Recent x86 processor models implement shadow stacks in hardware, meaning that no instrumentation is required for a program to get the protection that shadow stacks provide and that the cost of using a shadow stack is negligible. Once the feature is enabled, the CPU takes care of pushing and popping the return address on the shadow stack and comparing the return addresses. If the return addresses do not match, the CPU generates a control protection exception. To support shadow stacks, the x86 architecture has been extended with a model-specific register (MSR) that controls the use of the shadow stack and its features. There are also shadow-stack pointer MSRs (one for each possible privilege level) and a set of instructions for manipulating shadow-stack contents.

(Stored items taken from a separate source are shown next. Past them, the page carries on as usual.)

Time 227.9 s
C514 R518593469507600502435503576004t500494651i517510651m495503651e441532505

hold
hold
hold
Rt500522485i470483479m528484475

The discussion about how kernel should support shadow stacks for user space started a long time ago, but it has still not concluded. One of the difficulties in enabling this feature is the possibility that some applications will be broken by shadow stacks because they use non-standard ways to change their control flow. The list of problematic applications includes GDB, various JIT engines, and, of course, CRIU.

CRIU and shadow stacks

CRIU is known for its intimate relations with the kernel and its use of obscure kernel interfaces. Among other things, CRIU has to intervene in the control flow of the tasks to be checkpointed in order to extract the information that cannot be obtained by other means (such as from the /proc file system). When restoring a saved process, CRIU has to be able to recreate its state as it was at checkpoint time, so if the process had a shadow stack enabled, that shadow stack has to be restored exactly as it was before the checkpoint.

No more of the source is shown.